Coincidí con pájaros que viajaban durante estaciones enteras y con otros que volaban en círculos sobre las cabezas de la gente
Esos últimos siempre adelantan finales , yo siempre he sabido eso, pero la gente no
Y se quedan debajo tranquilos, como si nada, mientras se les escapa una vida por el aire
Luego me cansé y me quedé

Me quedé como ahora, porque quería quedarme
Claro que si hubiera sabido que jamás quemaría la arena no hubiera tardado ciento ochenta noches en decirte que sí

Me río. Ahora me río. Porque el agua nunca me ha sabido igual

A mi no. No insistas en que beba de la misma botella intentando encontrar el mismo sabor. Nunca es así. Nunca.

Hace frío y hace calor. Como estamos en una isla es todo mentira. Y fuera no se sabe.
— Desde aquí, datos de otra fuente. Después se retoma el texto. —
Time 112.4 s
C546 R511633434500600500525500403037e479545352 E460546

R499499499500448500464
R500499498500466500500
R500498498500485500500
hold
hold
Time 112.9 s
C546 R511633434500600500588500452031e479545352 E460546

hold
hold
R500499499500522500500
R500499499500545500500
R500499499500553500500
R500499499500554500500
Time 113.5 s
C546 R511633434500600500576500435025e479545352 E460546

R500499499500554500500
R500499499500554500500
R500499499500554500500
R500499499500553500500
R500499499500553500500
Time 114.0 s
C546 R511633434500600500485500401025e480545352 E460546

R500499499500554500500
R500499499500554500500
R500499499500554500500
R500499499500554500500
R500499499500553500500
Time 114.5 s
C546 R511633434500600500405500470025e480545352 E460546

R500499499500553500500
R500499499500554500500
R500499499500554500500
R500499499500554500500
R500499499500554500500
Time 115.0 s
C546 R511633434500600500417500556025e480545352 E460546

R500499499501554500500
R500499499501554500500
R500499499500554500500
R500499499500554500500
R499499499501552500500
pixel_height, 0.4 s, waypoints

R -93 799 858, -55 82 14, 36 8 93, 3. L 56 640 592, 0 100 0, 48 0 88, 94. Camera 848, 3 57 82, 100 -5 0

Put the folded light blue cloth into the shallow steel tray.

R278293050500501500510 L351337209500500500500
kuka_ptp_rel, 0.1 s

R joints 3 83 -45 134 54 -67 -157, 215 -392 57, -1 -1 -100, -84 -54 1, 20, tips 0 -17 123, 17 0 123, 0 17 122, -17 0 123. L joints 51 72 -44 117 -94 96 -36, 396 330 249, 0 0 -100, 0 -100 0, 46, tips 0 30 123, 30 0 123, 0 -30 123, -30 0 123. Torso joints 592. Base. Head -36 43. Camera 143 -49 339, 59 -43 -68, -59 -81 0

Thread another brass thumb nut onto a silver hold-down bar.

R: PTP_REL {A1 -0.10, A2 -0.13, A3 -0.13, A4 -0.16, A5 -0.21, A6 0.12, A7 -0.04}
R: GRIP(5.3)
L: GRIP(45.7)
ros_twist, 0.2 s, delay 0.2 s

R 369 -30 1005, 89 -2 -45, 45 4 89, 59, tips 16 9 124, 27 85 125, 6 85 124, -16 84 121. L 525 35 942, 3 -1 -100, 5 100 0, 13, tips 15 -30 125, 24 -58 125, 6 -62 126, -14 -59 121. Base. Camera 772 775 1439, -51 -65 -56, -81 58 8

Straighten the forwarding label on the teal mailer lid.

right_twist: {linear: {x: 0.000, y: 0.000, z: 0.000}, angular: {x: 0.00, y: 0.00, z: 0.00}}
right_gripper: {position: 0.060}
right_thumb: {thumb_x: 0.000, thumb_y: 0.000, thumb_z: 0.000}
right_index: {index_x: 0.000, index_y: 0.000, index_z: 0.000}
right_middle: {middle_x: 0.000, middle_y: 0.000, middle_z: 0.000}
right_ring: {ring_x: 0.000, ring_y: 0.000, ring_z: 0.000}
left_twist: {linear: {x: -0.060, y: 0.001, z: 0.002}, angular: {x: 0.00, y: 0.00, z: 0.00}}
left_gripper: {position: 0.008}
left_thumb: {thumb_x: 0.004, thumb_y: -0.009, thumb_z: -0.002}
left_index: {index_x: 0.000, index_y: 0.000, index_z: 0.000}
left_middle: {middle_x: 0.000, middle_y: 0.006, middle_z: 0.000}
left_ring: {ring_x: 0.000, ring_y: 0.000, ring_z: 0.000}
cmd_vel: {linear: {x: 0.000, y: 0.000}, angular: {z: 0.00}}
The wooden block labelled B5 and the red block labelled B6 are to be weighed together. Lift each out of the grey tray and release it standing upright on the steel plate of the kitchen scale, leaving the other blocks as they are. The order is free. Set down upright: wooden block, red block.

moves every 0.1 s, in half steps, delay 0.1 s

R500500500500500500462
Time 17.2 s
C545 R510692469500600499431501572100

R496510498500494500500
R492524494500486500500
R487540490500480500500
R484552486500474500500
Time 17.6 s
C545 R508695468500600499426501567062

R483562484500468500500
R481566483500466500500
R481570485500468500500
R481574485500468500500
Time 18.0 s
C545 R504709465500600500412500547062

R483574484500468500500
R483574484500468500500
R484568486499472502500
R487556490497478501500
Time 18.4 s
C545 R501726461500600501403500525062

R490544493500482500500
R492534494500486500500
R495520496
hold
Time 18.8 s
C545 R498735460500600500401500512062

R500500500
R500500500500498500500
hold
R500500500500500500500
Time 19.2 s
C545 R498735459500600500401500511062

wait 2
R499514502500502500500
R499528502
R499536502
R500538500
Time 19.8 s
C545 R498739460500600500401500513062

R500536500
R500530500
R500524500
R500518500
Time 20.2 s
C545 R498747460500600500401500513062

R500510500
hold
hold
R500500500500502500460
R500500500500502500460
Aquí desde allí se creen que siempre es verano. No se imaginan el frío que hace en marzo, y lo que llueve, la de casas que se inundan y la de incendios que apagan con ese agua que nadie quiere.

Yo me quedo. Me quedo a vivir aquí. Sin jerséis gordos de lana. El otro día soñé con un flotador en forma de pato rosa. Estaba en medio de una piscina azul alucinante. Me metía desnuda y llegaba de una punta a la otra sin respirar. Sabía que tú estabas fuera mirándome porque me seguían peces invisibles.

Te quiero

Es solo eso. Que te quiero. Y que a veces me da la risa. Pero es lo más normal. Es lo que pasa cuando pasa lo que nos pasa. Como cuando ves un burro volando. Pues eso. Y te ríes, porque ya lo has llorado antes.